You should also look at the profile where the bottleneck is.
Perhaps this is at the core, perhaps at your hardware limit. Until you consult him to find out that you stumble in the dark.
EDIT:
Well, then a more thorough answer. According to Boost.Iostreams documentation, basic_file_source is just a wrapper around std::filebuf , which in turn is built on std::streambuf . To quote the documentation:
CopyConstructible and Assignable wrapper for std :: basic_filebuf, open in read-only mode.

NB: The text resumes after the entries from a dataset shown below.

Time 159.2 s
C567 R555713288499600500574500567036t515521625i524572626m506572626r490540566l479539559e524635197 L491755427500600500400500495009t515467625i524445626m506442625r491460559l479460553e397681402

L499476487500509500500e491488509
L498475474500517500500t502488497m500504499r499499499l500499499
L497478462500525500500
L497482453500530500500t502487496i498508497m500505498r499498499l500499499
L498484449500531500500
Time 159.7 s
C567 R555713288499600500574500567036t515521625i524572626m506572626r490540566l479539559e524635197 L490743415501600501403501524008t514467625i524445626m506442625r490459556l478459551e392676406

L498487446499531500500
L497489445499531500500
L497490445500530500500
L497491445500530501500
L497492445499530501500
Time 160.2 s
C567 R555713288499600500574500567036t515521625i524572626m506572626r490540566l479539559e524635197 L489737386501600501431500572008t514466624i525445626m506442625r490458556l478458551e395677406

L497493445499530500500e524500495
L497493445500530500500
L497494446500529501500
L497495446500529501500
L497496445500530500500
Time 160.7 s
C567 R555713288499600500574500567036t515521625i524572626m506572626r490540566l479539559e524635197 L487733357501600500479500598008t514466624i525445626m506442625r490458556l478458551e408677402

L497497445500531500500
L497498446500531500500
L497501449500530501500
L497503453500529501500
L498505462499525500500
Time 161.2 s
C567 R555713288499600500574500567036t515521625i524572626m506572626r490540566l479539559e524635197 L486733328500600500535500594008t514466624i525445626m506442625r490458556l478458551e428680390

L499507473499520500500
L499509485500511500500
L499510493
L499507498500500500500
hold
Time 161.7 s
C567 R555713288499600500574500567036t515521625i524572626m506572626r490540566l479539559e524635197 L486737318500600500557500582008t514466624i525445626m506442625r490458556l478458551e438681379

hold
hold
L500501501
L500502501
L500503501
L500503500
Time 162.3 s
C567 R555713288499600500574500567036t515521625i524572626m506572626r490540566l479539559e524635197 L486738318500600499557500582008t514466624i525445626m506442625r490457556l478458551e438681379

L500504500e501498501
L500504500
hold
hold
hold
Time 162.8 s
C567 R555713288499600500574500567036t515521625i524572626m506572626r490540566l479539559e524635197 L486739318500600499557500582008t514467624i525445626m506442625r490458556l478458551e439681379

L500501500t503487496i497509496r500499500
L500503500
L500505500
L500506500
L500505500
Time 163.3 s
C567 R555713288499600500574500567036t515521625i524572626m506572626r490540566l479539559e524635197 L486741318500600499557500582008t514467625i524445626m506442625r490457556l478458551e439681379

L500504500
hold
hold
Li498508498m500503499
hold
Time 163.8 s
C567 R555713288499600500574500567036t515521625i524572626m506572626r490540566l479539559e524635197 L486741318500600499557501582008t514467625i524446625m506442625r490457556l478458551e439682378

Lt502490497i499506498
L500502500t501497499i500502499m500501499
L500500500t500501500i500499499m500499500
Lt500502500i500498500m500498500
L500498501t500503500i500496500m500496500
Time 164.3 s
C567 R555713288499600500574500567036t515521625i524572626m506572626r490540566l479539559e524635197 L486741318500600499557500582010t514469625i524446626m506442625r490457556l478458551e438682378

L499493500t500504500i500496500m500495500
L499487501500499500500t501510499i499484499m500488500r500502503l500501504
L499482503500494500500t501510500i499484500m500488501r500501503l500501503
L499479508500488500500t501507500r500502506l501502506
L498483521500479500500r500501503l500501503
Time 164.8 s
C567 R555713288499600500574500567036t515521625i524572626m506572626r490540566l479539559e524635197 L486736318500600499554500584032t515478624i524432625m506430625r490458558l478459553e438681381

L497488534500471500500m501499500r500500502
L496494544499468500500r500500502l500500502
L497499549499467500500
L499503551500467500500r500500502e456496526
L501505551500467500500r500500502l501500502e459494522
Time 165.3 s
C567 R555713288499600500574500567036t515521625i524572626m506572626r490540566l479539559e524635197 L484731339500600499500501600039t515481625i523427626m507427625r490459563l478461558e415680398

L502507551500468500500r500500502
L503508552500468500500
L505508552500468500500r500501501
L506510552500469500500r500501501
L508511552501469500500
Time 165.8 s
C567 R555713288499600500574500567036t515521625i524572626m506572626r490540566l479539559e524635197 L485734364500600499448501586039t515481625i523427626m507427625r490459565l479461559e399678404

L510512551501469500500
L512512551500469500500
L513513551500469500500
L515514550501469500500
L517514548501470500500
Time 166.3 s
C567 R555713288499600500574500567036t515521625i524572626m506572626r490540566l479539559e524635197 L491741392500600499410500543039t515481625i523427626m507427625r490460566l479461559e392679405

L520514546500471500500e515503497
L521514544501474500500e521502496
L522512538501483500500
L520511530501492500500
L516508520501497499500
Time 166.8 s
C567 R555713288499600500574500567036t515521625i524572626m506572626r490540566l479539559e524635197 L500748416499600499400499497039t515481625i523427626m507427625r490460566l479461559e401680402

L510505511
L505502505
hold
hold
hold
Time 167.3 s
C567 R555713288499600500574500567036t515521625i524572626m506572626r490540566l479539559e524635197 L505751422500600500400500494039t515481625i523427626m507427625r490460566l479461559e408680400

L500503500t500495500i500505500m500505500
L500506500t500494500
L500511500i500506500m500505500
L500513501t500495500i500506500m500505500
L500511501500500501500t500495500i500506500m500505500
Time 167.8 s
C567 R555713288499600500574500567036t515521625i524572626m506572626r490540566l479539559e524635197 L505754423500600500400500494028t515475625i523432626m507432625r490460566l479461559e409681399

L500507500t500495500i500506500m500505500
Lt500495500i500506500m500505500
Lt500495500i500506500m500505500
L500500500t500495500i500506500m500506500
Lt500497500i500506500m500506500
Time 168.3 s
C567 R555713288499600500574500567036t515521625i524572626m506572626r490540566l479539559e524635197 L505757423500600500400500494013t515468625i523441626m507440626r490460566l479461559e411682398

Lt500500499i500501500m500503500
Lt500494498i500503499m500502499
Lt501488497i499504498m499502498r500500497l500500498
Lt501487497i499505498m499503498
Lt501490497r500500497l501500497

streambuf provides a pubsetbuf method (maybe not the best link, but the first google appeared), which you can apparently use to control the size of the buffer.
For example:
#include <fstream> int main() { char buf[4096]; std::ifstream f; f.rdbuf()->pubsetbuf(buf, 4096); f.open("/tmp/large_file", std::ios::binary); while( !f.eof() ) { char rbuf[1024]; f.read(rbuf, 1024); } return 0; }
In my test (optimization off, though) I really got worse performance with a 4096 byte buffer than a 16 byte buffer, but YMMV is a good example of why you should always profile first :)
But, as you say, basic_file_sink does not provide any means to access this, since it hides the underlying filebuf in its private part .
If you think this is wrong, you can:
- Encourage Boost developers to disclose such features, use the mailing list or traffic.
- Create your own
filebuf package that sets the size of the buffer. There's a section in the tutorial that explains the creation of custom sources, which can be a good starting point. - Write your own source based on what all the caching you like does.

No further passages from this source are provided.